The year is 1747, and Katie O'Toole's family home is raided by Native
Americans. Two young men (whom she knows as Swaya and Hector) who accompany them
are from a different tribe, on a search for a Creature of Fire and Ice whom
Swaya has seen in a vision and who he says will save their people. Swaya
believes that Katie is the creature in his vision. With little to keep her with
her family, Katie agrees to go with them when the rest of the captives are
ransomed home.


This is a difficult book to review without spoiling. At times it was a
frustrating book, as the characters often didn't think or thought too much and
upset themselves more than necessary (and I am deliberately trying to avoid
specifics here). But I enjoyed the way that Katie's journey was not only about
her journey across the country and her discovering what her place in her new
life was to be, but about her overcoming the hardships of her past life in
Philadelphia. I did find the ending a touch unsatisfying and am unsure of
whether or not a sequel will be forthcoming.
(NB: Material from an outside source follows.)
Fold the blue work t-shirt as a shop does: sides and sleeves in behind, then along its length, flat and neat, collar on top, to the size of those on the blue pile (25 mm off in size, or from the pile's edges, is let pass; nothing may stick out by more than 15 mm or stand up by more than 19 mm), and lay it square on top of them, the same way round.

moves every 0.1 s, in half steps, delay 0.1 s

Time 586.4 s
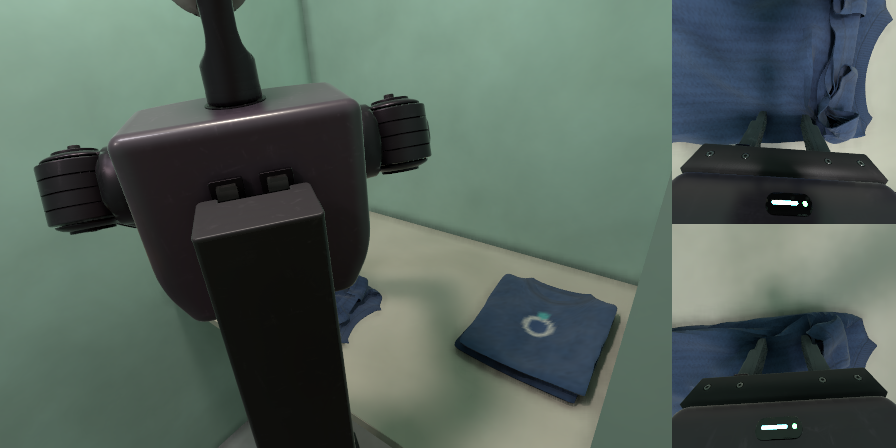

On one hand, the purpose for which
Syawa and Hector went to find the Creature of Fire and Ice remains unclear. On
the other hand, the growth of the characters appears to have been achieved, and
perhaps the original mission was a detail to set the journey in motion.


Although none of the places where I have seen this book promoted or reviewed
have considered it a YA book so far, I think that it would also have appeal to a
high school audience. Although Katie is old enough to live an adult life in her
time, she is only seventeen, and perhaps some of her angst makes more sense in
light of her age and will be less aggravating to people closer to it.